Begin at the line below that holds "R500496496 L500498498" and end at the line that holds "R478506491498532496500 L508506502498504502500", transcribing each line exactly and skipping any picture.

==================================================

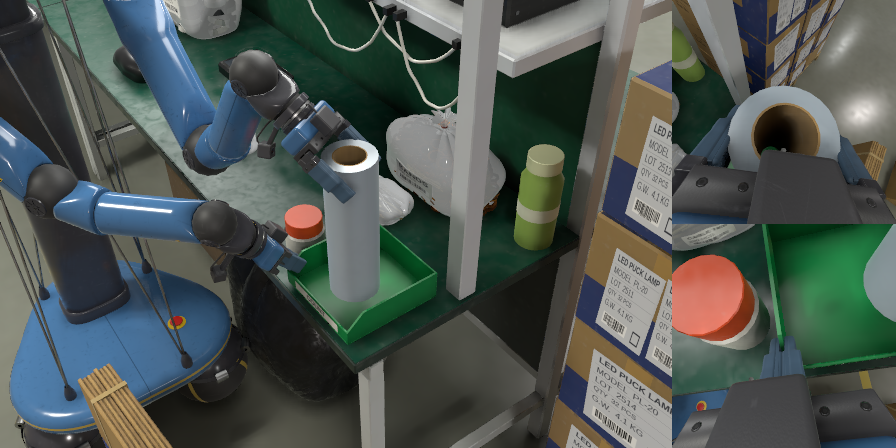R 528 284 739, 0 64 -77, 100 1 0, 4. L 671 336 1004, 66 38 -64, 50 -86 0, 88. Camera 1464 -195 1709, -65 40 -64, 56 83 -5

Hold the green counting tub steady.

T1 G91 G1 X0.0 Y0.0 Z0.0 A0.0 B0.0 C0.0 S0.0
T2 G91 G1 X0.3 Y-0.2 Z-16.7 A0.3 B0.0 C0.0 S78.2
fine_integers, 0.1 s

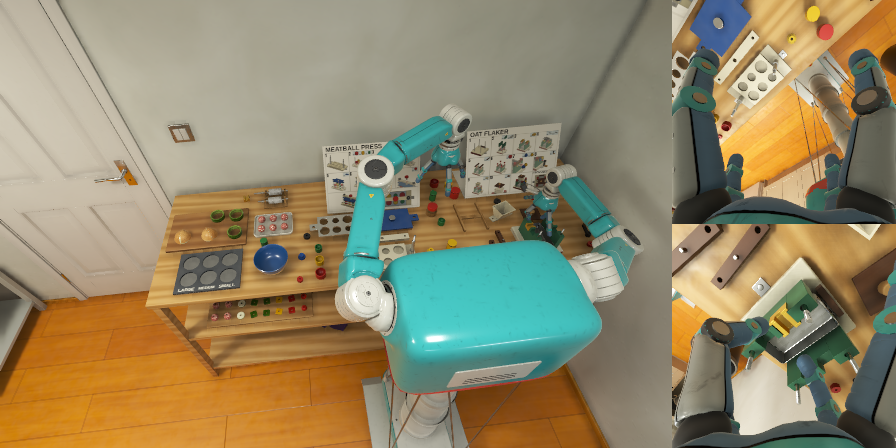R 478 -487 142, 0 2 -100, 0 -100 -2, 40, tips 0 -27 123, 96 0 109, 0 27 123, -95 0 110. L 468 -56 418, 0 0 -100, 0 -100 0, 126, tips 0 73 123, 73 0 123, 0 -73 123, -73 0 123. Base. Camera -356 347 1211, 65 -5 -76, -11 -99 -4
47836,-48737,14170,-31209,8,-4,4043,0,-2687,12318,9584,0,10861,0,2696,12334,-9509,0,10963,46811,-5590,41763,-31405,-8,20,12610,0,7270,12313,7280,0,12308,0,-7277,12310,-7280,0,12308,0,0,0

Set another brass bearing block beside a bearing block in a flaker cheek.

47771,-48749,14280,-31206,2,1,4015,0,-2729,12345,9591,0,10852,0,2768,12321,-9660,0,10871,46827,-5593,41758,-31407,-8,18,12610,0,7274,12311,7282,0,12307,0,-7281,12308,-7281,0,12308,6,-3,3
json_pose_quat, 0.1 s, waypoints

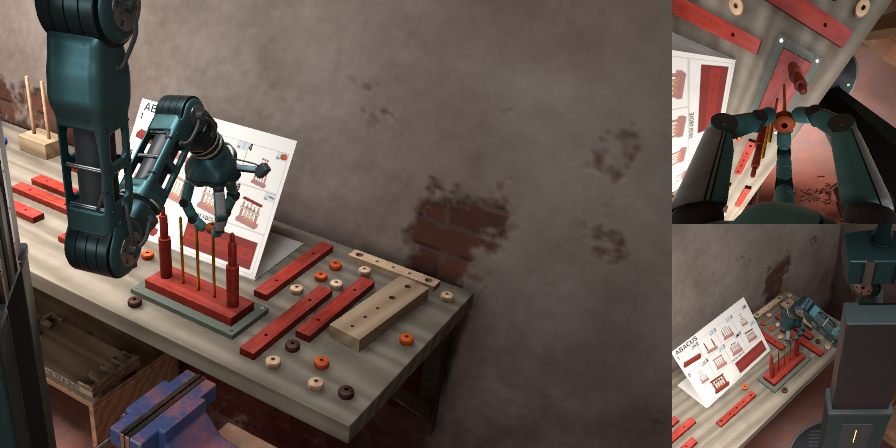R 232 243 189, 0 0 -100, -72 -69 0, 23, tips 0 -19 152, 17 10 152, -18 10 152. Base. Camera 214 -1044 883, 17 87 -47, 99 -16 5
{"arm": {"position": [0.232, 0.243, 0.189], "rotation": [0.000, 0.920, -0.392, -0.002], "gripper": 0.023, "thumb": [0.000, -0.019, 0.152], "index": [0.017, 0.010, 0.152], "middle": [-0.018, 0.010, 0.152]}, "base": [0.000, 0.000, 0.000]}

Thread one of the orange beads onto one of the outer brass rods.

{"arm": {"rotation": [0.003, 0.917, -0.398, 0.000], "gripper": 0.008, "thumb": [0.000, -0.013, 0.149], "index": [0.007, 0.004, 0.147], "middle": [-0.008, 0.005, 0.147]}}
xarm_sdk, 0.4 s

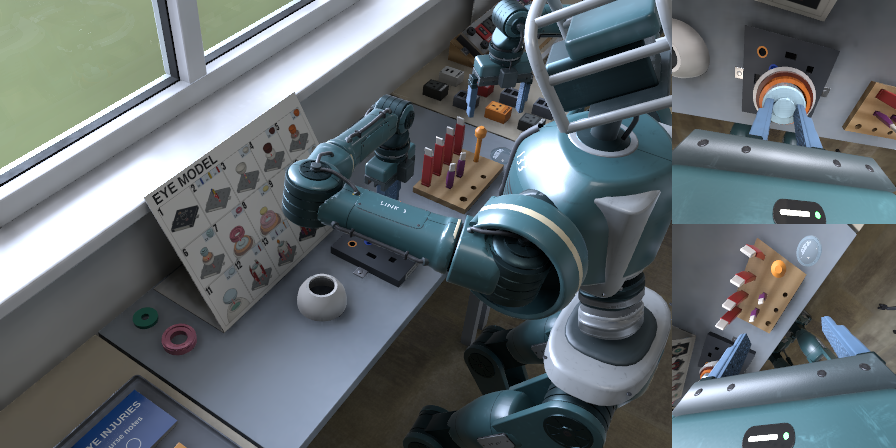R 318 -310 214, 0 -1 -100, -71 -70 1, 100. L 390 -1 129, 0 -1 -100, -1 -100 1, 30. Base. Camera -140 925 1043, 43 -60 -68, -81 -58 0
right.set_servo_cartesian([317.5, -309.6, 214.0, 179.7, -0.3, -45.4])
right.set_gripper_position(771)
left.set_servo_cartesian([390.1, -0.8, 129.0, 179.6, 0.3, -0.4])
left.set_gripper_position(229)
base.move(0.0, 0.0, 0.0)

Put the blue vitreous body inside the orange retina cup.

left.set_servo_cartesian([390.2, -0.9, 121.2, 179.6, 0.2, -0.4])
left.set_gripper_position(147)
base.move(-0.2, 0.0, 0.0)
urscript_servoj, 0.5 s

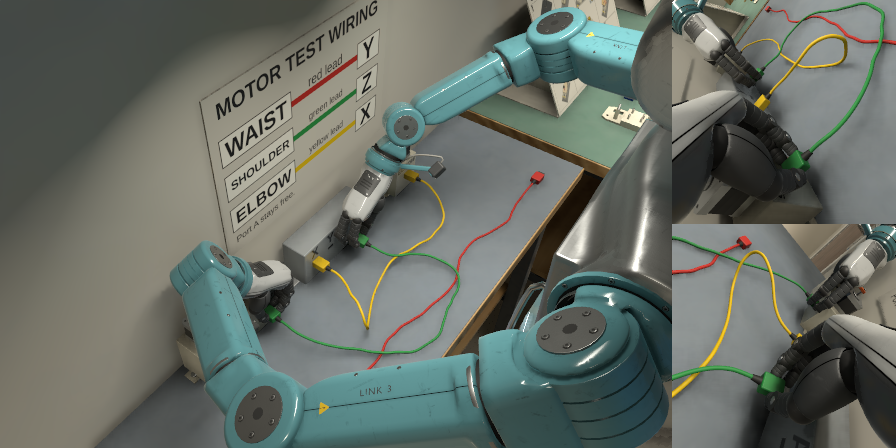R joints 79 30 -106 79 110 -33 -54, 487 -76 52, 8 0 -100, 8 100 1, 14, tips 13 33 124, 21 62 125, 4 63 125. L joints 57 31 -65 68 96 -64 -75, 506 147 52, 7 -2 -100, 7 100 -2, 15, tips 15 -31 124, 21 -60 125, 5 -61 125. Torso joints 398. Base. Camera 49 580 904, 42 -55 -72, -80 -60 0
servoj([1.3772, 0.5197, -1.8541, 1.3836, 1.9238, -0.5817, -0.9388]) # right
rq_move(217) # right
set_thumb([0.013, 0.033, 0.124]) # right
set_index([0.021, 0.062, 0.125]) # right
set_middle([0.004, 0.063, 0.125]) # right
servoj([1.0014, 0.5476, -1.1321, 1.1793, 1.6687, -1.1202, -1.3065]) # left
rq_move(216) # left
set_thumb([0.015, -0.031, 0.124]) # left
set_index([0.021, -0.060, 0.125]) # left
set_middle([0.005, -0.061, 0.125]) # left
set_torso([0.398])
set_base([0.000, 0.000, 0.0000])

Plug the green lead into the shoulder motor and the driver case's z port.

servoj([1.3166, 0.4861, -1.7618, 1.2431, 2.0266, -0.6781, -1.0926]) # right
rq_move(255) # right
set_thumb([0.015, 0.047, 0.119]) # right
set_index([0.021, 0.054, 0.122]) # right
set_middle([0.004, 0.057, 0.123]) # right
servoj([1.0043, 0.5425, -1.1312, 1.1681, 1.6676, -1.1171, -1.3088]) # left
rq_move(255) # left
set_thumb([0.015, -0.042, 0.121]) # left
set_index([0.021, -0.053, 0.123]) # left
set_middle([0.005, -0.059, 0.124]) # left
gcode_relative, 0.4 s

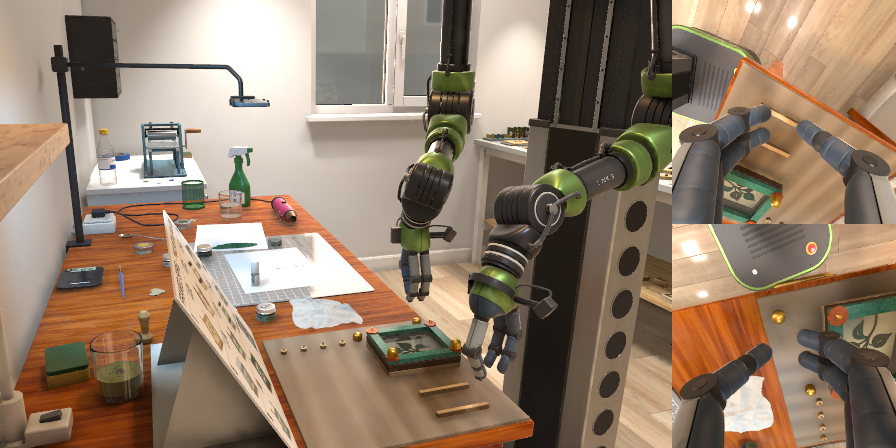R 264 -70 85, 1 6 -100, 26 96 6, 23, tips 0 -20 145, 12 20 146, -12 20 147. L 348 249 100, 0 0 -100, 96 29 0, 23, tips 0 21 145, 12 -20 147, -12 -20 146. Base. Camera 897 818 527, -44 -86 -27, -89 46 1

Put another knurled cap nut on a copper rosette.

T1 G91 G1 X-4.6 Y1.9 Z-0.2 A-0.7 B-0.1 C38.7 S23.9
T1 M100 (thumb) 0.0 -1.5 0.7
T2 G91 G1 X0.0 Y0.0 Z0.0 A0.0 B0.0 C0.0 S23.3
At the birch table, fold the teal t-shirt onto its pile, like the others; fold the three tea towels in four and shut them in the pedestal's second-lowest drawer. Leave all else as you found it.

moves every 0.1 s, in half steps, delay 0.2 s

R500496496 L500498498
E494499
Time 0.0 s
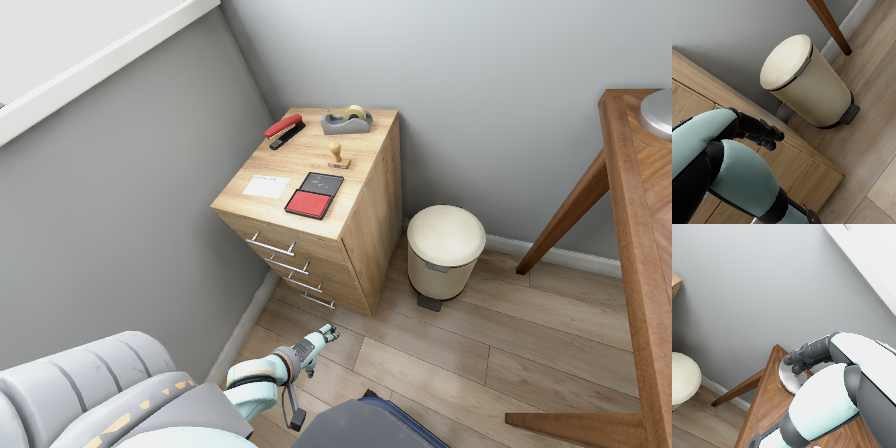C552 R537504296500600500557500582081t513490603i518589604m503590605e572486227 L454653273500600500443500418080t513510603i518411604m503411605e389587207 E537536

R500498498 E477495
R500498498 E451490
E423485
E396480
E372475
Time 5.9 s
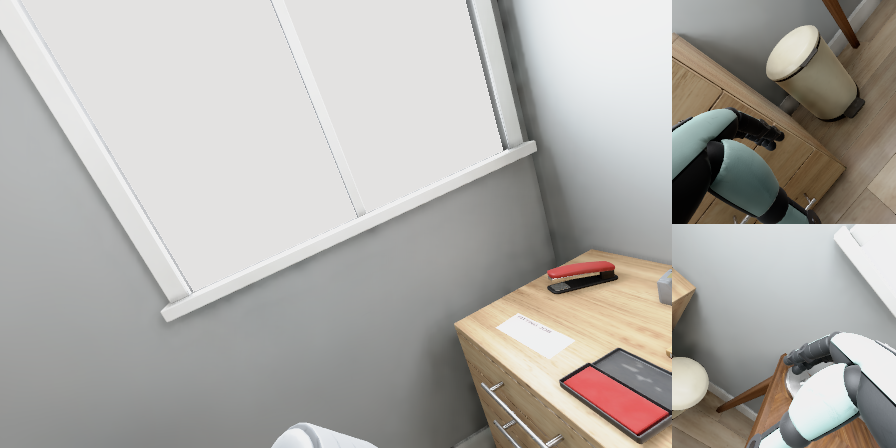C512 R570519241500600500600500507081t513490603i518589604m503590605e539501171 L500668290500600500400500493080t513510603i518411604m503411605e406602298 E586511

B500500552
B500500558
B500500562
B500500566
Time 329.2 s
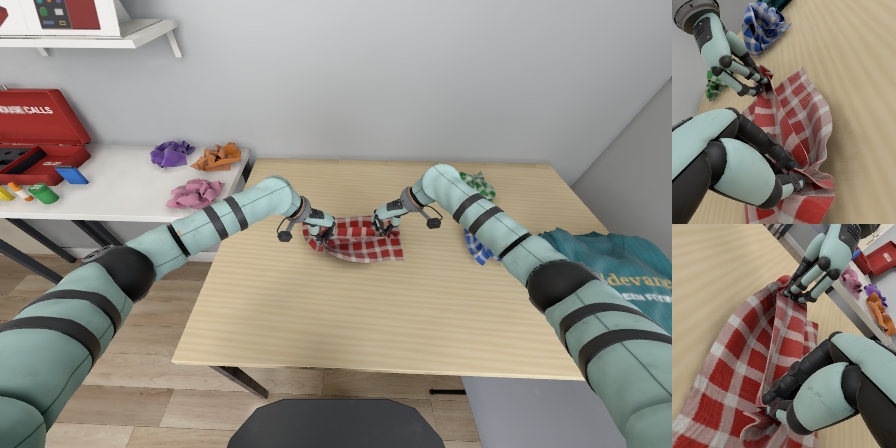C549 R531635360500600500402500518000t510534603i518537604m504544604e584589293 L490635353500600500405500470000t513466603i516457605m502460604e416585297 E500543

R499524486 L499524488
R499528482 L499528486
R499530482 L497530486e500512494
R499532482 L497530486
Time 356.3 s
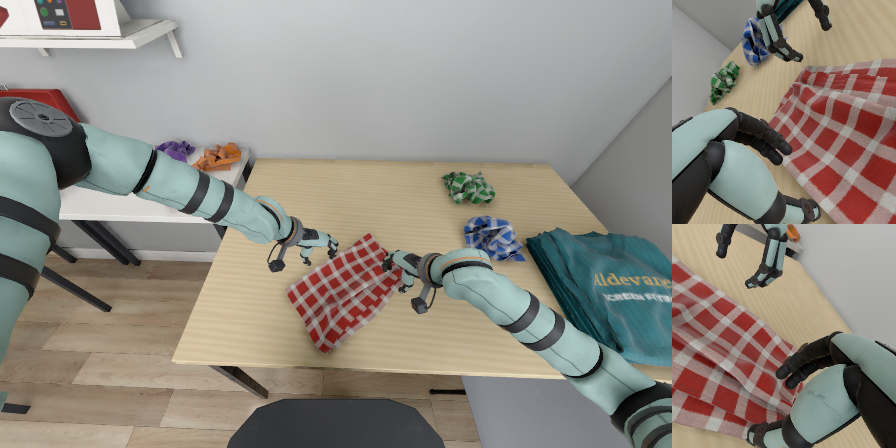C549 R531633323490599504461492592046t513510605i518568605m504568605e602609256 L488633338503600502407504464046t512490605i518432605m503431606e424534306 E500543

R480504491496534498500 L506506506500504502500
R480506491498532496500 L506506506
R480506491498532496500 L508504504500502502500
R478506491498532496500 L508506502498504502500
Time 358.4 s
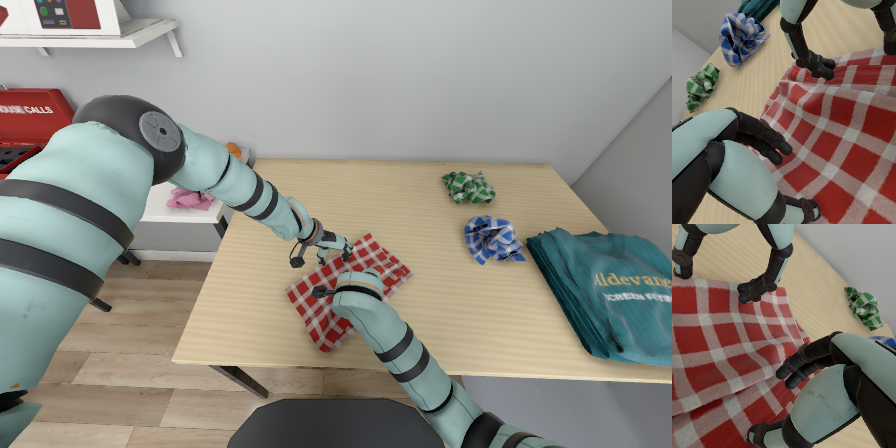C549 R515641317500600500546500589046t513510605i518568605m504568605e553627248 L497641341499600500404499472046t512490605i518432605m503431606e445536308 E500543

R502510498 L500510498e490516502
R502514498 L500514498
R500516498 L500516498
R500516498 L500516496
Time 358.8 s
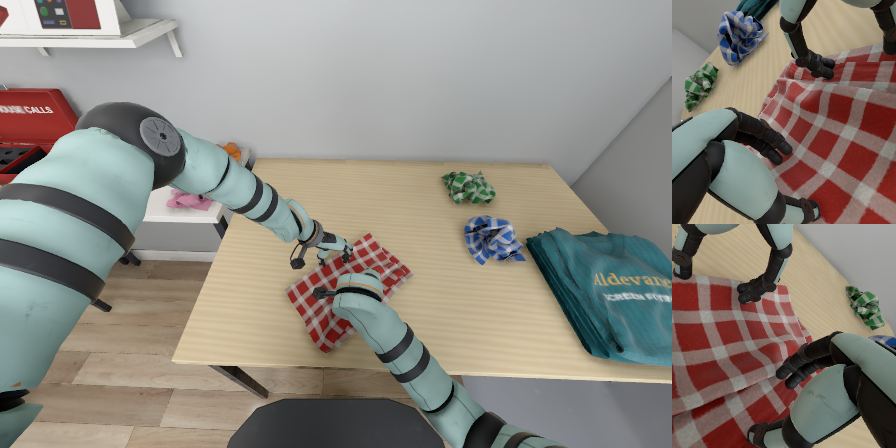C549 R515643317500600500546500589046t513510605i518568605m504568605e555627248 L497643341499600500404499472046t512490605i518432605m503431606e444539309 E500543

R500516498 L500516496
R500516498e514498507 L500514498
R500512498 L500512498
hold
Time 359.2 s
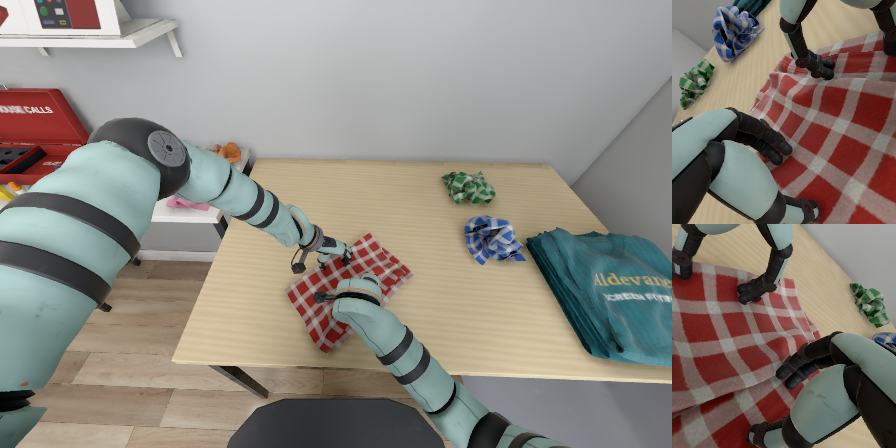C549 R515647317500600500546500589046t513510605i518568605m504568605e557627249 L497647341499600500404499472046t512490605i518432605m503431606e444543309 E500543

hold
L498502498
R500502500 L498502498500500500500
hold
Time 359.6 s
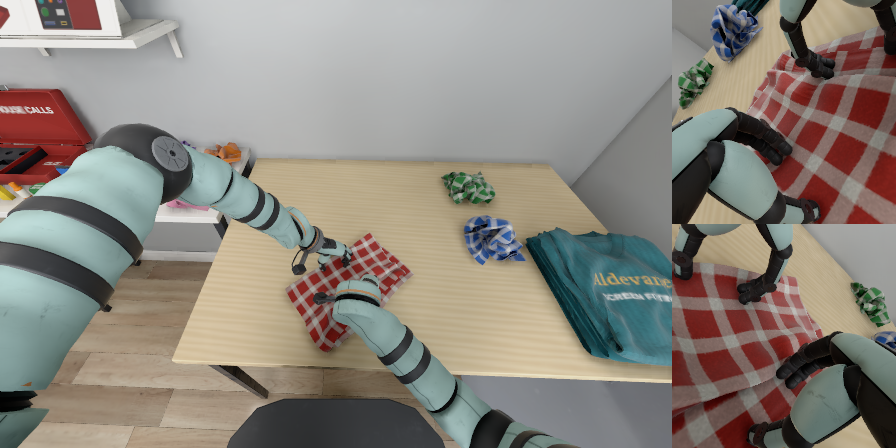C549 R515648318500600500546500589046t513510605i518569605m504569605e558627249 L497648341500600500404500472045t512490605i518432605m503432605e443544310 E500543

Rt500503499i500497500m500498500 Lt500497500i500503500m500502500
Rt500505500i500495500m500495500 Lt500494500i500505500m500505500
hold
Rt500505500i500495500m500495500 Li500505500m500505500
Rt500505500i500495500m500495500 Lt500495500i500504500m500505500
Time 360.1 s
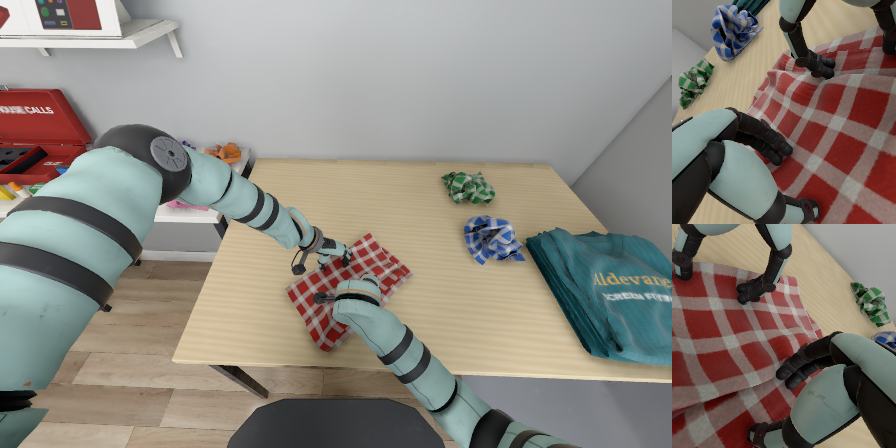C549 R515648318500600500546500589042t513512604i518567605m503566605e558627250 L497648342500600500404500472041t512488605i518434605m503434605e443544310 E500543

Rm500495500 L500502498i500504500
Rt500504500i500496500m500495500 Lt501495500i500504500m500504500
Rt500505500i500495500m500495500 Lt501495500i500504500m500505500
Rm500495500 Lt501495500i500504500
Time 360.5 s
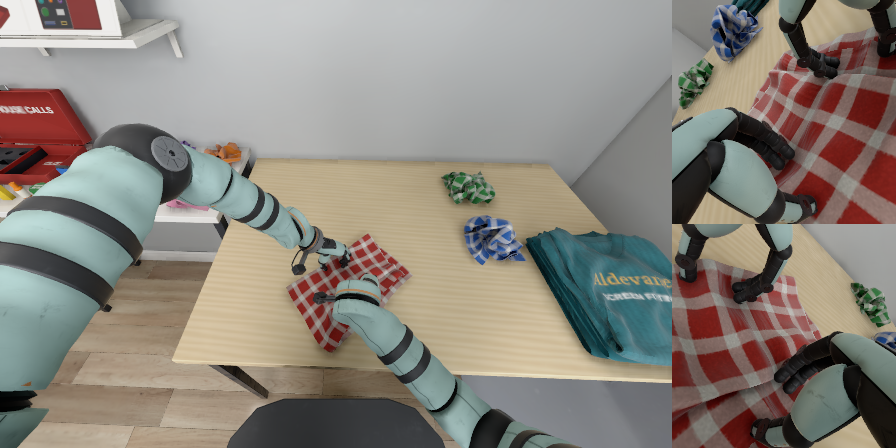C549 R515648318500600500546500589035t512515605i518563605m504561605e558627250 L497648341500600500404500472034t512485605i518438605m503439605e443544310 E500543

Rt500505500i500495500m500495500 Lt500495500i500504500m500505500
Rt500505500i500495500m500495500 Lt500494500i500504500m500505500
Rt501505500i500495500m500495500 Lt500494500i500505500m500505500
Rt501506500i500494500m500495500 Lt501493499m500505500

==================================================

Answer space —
R500496496 L500498498
E494499
Time 0.0 s
C552 R537504296500600500557500582081t513490603i518589604m503590605e572486227 L454653273500600500443500418080t513510603i518411604m503411605e389587207 E537536

R500498498 E477495
R500498498 E451490
E423485
E396480
E372475
Time 5.9 s
C512 R570519241500600500600500507081t513490603i518589604m503590605e539501171 L500668290500600500400500493080t513510603i518411604m503411605e406602298 E586511

B500500552
B500500558
B500500562
B500500566
Time 329.2 s
C549 R531635360500600500402500518000t510534603i518537604m504544604e584589293 L490635353500600500405500470000t513466603i516457605m502460604e416585297 E500543

R499524486 L499524488
R499528482 L499528486
R499530482 L497530486e500512494
R499532482 L497530486
Time 356.3 s
C549 R531633323490599504461492592046t513510605i518568605m504568605e602609256 L488633338503600502407504464046t512490605i518432605m503431606e424534306 E500543

R480504491496534498500 L506506506500504502500
R480506491498532496500 L506506506
R480506491498532496500 L508504504500502502500
R478506491498532496500 L508506502498504502500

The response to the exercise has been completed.